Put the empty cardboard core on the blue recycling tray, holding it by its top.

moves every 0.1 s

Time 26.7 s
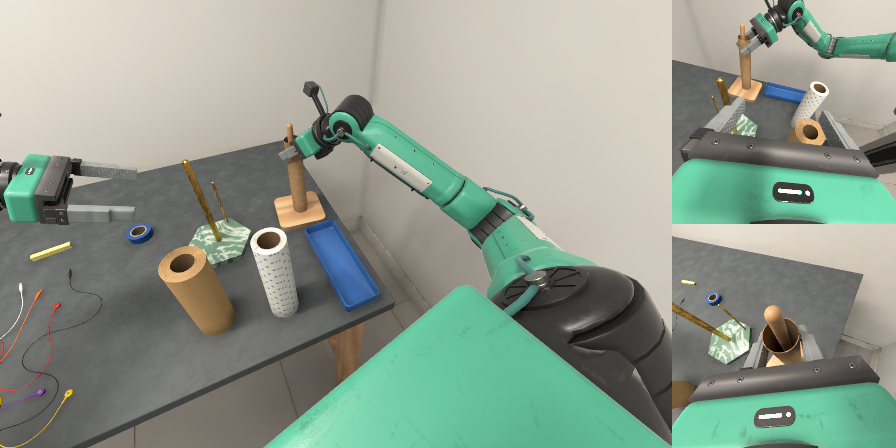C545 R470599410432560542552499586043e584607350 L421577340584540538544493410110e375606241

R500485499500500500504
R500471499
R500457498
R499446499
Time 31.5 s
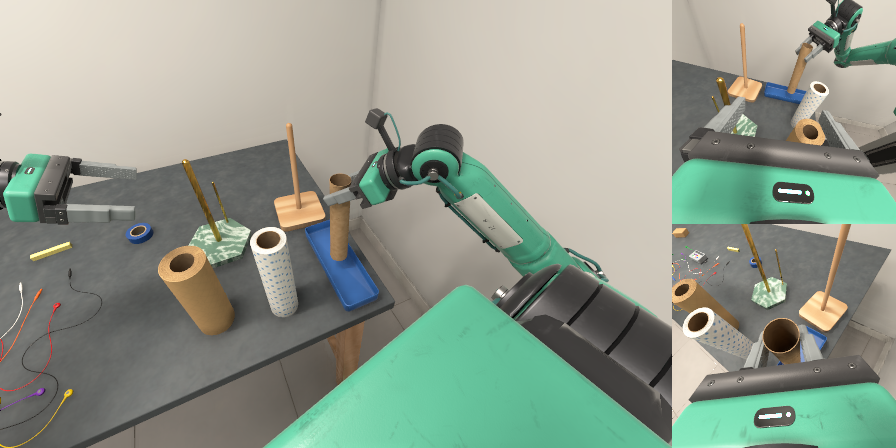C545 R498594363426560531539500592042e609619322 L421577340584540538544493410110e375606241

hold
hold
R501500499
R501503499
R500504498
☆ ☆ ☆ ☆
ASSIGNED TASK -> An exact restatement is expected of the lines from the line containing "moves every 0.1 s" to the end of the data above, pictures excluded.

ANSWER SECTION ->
moves every 0.1 s

Time 26.7 s
C545 R470599410432560542552499586043e584607350 L421577340584540538544493410110e375606241

R500485499500500500504
R500471499
R500457498
R499446499
Time 31.5 s
C545 R498594363426560531539500592042e609619322 L421577340584540538544493410110e375606241

hold
hold
R501500499
R501503499
R500504498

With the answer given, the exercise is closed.